Итак, (я думаю), никто не осудит истинное назначение Комедии и того менее высокой и прекрасной Трагедии, которая вскрывает раны и обнажает спрятанные под парчой язвы; короли из-за нее боятся быть тиранами и тираны открыто проявлять свой тиранический нрав; пробуждая восхищение и сострадание, она учит, как ненадежен этот мир и на каком шатком фундаменте возведены золотые крыши; от нее мы узнаем:
Qui sceptra saevus duro imperio regit,
Timet timentes, metus in auctorem redit {*}.
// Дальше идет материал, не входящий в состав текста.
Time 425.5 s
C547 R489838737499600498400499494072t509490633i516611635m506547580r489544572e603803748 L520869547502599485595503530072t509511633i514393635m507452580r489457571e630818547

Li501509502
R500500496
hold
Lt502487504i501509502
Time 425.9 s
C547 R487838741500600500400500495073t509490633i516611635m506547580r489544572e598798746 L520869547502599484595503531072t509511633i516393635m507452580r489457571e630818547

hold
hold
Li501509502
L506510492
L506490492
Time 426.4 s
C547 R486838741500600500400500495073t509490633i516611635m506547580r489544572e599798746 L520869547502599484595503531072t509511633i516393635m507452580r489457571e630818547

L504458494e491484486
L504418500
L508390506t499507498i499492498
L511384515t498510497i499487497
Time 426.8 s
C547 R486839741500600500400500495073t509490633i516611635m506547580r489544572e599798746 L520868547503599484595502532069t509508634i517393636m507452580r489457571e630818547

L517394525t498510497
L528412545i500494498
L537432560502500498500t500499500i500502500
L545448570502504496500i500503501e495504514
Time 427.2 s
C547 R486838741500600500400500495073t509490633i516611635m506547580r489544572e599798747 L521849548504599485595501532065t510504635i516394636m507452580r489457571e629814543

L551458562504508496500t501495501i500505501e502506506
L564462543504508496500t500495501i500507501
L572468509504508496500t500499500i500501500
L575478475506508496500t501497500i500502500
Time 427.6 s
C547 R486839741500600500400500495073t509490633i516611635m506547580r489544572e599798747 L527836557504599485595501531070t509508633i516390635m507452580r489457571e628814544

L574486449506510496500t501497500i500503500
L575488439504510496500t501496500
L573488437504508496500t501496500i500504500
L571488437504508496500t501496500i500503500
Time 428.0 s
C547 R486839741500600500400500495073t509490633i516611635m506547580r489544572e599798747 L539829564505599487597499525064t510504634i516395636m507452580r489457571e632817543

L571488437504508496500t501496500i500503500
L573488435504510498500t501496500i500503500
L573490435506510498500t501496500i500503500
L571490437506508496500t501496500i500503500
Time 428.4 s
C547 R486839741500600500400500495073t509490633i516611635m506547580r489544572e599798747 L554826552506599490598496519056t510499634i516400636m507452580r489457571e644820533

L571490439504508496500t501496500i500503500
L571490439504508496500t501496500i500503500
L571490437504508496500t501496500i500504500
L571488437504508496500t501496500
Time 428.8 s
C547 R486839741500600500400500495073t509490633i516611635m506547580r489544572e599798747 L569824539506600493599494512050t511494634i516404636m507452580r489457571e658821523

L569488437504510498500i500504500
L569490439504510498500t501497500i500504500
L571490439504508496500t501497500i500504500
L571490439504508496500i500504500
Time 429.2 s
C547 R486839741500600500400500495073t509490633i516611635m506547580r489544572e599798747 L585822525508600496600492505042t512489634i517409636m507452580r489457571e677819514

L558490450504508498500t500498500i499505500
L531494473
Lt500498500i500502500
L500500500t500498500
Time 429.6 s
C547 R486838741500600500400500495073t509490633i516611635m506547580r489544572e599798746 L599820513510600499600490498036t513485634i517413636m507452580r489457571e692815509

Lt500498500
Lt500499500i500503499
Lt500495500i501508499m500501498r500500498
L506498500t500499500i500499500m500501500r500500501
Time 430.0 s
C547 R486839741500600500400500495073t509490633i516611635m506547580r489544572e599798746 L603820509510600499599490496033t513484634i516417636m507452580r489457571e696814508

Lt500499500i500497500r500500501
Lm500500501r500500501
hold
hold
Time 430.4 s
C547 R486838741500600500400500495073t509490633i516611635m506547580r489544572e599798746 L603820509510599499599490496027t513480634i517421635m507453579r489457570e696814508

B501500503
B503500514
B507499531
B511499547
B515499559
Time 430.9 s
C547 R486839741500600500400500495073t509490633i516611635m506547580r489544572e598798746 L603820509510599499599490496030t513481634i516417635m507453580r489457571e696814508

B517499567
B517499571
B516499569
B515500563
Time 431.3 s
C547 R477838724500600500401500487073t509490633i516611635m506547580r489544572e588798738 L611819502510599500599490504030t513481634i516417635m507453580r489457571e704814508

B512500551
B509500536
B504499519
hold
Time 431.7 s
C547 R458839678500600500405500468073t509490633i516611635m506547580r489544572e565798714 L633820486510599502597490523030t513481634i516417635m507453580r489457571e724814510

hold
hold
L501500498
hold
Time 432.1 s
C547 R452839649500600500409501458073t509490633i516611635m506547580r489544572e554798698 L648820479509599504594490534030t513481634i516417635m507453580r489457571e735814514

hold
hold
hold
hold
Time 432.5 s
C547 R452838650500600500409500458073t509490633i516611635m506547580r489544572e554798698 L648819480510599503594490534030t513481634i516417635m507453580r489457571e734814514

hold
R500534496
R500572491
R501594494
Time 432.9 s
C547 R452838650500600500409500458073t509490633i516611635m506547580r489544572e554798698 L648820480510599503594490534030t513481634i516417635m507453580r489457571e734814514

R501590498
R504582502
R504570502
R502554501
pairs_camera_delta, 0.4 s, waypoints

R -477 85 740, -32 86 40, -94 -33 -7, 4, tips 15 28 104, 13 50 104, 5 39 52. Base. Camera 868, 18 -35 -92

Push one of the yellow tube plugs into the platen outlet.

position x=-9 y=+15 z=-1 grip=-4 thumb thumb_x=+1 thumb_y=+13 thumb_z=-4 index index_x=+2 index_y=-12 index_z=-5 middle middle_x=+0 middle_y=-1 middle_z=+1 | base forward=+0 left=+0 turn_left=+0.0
{* Грозный, правит он твердою властью, устрашает робких; страх же возвращается к породившему его {121} (лат.).}
Плутарх приводит замечательное доказательство того, как сильно она может взволновать: превосходно сочиненная и разыгранная, трагедия исторгла потоки слез из глаз отвратительного тирана Александра Ферейского {122}, который безжалостно предал смерти несметное множество людей, в том числе своих родственников. Даже он, который не стыдился творить трагическую несправедливость, не смог противостоять сладостному насилию трагедии. И если он все же не стал добрым, то только потому, что, вопреки самому себе, не захотел прислушаться к тому, что могло смягчить его ожесточенное сердце. Нет, не Трагедию они не милуют, ибо нелепо отвергать столь совершенное представление того, что более всего достойно быть познанным.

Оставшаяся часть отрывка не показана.